When the House ethics committee opted to admonish Ways and Means Chairman Charlie Rangel (D-N.Y.) last week, it also highlighted limitations in its process for sanctioning Members, legal experts and former Congressional aides said.

“The House committee has availed itself notably in the Rangel matter and previously in the [then-Rep. Tom] DeLay [R- Texas] matter of the opportunity to admonish Members, even though strictly speaking the rules don’t give them that authority,” said Rob Walker, an attorney with Wiley Rein who served as a top aide to the Senate and the House ethics committees.

In its decision Friday, the Committee on Standards of Official Conduct ruled that two Caribbean trips involving six Members violated House rules because the events secretly received corporate funding.

Although it excused five of the Members who attended while still requiring they repay the cost of the trip, the ethics panel admonished Rangel on the basis that his staff was aware of the conflict.

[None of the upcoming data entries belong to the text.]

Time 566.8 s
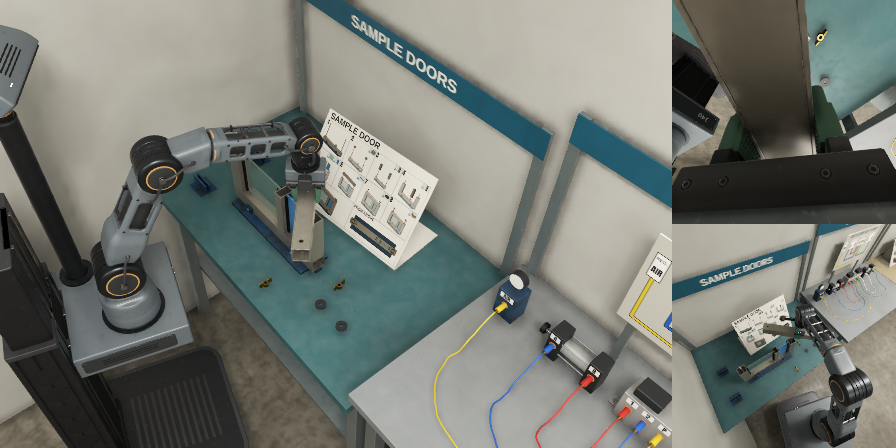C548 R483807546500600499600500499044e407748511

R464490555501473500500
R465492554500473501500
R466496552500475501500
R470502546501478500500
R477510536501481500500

“It is the intention of the Committee that publication of this Report will serve as a public admonishment by the Standards Committee of Representative Rangel,” the report stated. It used identical language to chastise Dawn Kelly Mobley, a former aide to then-ethics Chairwoman Stephanie Tubbs Jones (D-Ohio).

Under the ethics committee’s rules, the committee may opt to sanction a Member or aide following an investigation, with punishments ranging from a “letter of reproval” to recommending expulsion from the House or dismissal for aides.

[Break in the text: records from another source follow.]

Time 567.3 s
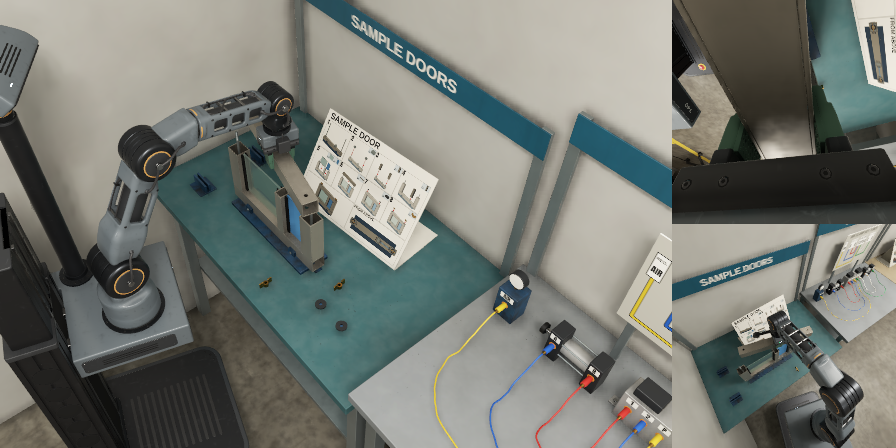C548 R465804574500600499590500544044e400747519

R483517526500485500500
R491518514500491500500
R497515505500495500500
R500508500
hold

“With respect to the sanctions that the Committee may recommend, reprimand is appropriate for serious violations, censure is appropriate for more serious violations, and expulsion of a Member or dismissal of an officer or employee is appropriate for the most serious violations,” according to House ethics rules.

But Walker and other attorneys familiar with the process said that those specific punishments may only be initiated through an onerous process.

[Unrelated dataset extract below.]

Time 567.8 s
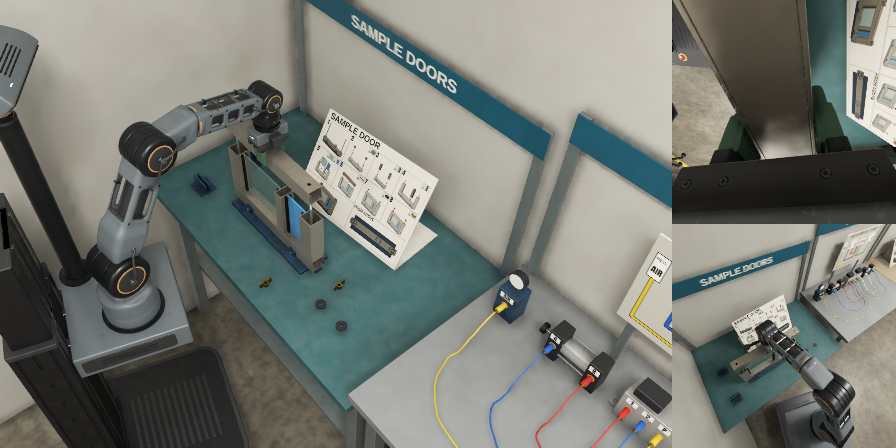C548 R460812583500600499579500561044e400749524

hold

“Even for the committee to issue a letter of reproval ... [it] has to go through the entire adjudicatory hearing process,” Walker said.

“It’s cumbersome. It’s a process that kind of ties the committee’s hands in terms of flexibility and speed with which it can approach a matter,” he said.

Walker added that he supports the idea of a formalized admonishment process, noting that the Senate Ethics Committee employs such letters when it identifies a de minimis rules violation.

“I understand the impulse to create this kind of response,” Walker said. “But it certainly seems to me that it’s at the least an open question as to whether or not this kind of response by the committee is authorized by its rules.”

But Stefan Passantino, another former House aide who is now chairman of the political law team at McKenna Long & Aldridge, suggested the ethics committee may be permitted flexibility in its decisions.

“At the end of the day, all of the House ethics rules are really a creation of the House’s own self-imposed rules, and for that reason, if the Members want to get together and they want to decide an admonishment is the appropriate sanction, they certainly have the right to do it,” Passantino said.